The automation of materials discovery requires translating domain logic into reproducible, agent-executable computational pipelines. While high-throughput screening workflows are standard practice [1, 2], existing frameworks such as AiiDA [5] and Fireworks [6] require managed databases and daemon processes that are difficult to deploy in stateless agent environments. This paper presents a minimal-dependency alternative: a DAG-structured pipeline that queries the Materials Project, ranks candidates with a parameterized objective function, and applies ML-based dynamic stability filtering using CHGNet [3], with all intermediate state stored in portable JSON files.

We introduce the Electrode Viability Score (EVS) as a parameterized objective function to demonstrate how an AI agent can autonomously navigate a materials database to isolate viable cathode chemistries.
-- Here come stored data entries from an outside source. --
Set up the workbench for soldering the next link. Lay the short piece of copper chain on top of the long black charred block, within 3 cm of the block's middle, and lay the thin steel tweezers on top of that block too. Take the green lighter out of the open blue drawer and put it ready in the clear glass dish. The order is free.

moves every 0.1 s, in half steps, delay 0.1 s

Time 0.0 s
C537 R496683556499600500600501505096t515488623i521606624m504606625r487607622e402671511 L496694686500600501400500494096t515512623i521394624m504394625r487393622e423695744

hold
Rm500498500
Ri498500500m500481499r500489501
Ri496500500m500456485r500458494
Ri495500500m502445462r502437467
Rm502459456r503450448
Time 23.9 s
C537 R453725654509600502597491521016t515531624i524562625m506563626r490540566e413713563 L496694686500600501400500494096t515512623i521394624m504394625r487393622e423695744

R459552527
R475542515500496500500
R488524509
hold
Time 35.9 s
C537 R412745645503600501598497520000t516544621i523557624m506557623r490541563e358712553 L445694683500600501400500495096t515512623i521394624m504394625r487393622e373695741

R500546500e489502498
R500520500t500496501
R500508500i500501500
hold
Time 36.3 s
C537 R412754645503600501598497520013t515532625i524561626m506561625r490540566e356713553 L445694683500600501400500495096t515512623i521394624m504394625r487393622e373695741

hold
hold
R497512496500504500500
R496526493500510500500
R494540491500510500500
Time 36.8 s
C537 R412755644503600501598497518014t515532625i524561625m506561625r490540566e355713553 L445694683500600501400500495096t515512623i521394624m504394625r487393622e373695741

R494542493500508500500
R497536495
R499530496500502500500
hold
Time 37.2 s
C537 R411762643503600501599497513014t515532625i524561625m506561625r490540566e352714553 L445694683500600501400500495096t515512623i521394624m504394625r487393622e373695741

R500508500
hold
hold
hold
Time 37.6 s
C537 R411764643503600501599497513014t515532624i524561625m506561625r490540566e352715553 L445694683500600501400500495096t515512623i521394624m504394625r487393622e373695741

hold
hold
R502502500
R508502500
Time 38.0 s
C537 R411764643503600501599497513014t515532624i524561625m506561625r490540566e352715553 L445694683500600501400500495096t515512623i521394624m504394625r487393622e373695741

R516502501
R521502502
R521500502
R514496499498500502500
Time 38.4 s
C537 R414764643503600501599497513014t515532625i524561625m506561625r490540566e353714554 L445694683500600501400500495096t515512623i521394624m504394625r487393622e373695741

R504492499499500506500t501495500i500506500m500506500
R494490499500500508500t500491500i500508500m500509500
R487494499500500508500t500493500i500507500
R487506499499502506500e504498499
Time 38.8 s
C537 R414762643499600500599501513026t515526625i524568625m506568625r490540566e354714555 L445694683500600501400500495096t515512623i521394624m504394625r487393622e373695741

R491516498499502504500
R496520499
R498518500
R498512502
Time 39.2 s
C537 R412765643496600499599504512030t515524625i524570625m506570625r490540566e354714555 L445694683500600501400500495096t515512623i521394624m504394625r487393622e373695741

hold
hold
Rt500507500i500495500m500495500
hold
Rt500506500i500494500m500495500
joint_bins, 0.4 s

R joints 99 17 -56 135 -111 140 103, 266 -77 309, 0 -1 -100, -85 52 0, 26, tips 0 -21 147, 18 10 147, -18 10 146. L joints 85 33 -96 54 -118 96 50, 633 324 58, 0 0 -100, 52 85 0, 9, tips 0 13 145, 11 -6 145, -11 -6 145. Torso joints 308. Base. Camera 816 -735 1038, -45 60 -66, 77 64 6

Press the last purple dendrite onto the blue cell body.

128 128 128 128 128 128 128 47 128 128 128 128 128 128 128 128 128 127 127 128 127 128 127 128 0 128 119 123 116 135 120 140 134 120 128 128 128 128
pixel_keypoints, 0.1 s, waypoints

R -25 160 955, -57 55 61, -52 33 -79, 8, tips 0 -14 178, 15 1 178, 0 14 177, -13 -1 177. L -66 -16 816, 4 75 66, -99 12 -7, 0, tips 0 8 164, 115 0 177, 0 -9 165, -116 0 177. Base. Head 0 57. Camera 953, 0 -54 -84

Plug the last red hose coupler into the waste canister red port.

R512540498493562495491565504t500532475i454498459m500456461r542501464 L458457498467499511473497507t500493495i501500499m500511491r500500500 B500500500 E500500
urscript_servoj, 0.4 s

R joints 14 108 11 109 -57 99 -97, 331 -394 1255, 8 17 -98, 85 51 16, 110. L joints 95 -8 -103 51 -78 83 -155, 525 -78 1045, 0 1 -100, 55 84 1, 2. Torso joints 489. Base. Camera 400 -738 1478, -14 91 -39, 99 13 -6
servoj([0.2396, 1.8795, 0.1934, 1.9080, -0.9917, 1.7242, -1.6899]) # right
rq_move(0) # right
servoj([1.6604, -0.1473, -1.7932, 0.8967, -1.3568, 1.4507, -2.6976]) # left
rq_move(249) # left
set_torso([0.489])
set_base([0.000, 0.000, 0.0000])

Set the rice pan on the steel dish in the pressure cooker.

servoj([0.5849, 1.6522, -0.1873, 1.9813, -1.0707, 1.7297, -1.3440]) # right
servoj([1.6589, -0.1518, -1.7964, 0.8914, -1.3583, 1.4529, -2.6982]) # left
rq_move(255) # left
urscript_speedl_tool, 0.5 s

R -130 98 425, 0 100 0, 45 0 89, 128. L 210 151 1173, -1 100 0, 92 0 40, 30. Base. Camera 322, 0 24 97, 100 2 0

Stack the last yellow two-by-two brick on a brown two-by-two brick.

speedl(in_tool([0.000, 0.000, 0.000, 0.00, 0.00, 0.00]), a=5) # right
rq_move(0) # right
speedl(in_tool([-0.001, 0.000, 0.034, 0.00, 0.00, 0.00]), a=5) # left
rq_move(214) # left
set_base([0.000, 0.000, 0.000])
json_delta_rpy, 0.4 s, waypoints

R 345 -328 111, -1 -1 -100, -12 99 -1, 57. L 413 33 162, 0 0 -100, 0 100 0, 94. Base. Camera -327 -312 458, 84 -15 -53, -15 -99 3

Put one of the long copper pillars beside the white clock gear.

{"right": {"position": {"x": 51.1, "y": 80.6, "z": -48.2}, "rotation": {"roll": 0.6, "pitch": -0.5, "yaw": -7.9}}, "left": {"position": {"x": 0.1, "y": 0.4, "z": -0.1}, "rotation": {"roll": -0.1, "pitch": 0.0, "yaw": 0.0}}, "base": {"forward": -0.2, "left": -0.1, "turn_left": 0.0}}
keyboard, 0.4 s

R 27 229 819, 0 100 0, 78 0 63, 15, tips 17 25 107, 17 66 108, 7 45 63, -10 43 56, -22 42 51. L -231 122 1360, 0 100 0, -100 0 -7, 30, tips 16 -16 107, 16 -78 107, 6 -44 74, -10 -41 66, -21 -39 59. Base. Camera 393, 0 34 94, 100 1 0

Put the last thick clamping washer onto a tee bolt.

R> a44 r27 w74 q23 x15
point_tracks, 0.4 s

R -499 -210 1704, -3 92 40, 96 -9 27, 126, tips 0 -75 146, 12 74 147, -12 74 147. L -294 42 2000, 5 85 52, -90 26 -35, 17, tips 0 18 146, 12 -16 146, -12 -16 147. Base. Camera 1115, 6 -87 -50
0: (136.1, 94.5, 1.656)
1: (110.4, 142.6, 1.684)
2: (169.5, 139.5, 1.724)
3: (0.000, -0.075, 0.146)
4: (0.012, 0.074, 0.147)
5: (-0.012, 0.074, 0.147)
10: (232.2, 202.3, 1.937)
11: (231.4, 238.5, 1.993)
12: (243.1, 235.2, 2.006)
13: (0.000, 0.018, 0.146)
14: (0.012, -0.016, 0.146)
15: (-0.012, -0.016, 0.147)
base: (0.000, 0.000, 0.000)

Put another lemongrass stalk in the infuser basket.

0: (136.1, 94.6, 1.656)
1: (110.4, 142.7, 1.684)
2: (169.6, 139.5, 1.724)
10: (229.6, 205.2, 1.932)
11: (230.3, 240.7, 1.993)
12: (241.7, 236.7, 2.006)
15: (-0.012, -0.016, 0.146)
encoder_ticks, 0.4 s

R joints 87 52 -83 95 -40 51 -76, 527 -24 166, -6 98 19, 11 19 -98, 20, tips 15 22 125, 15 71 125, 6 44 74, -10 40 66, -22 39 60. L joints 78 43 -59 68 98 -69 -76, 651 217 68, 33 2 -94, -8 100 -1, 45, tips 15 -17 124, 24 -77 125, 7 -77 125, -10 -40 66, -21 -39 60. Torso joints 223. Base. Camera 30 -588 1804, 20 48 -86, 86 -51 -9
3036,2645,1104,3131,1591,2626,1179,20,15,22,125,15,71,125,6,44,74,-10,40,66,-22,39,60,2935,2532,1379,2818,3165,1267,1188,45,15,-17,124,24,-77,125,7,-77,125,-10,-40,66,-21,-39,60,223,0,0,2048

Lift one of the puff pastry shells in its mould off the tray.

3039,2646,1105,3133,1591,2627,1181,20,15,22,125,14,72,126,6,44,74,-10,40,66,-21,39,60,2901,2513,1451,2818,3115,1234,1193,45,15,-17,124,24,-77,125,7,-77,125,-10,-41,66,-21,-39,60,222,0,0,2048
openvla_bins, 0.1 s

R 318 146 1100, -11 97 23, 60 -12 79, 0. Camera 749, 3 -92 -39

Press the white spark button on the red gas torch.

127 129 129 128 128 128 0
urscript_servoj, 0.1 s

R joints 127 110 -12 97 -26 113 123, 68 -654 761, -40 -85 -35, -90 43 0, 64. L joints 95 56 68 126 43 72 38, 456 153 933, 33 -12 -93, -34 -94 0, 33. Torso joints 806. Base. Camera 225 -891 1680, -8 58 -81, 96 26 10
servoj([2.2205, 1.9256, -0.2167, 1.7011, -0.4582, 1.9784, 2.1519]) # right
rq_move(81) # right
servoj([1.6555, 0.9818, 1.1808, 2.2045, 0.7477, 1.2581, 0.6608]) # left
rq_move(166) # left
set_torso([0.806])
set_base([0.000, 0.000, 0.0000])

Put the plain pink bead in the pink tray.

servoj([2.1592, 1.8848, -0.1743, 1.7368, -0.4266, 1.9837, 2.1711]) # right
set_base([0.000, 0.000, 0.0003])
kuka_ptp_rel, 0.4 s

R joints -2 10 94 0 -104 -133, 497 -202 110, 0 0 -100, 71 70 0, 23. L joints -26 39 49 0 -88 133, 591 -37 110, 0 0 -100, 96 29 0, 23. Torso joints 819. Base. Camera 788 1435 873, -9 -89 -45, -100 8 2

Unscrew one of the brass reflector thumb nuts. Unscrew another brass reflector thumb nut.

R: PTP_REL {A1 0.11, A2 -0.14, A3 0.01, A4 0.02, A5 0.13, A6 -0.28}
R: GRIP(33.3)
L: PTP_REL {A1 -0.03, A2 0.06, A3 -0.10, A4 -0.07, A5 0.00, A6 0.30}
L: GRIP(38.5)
The EVS weights are uncalibrated heuristic priors; we document the normalization functions explicitly so that practitioners can substitute domain-calibrated weights obtained, for example, by Bayesian optimization against experimental cycle-life data.

Related Work

The Materials Project [1] and Atomate [2] established the standard for high-throughput DFT-based cathode screening. AiiDA [5] and Fireworks [6] provide general-purpose workflow management with provenance tracking and database backends. The present pipeline differs in scope: it is intentionally stateless (all provenance in JSON files), requires no running database or daemon, and is designed to be executable by an AI agent in a single invocation. It does not replace AiiDA or Fireworks for large-scale HPC workflows; it occupies the complementary niche of lightweight, portable screening for agent-driven hypothesis generation.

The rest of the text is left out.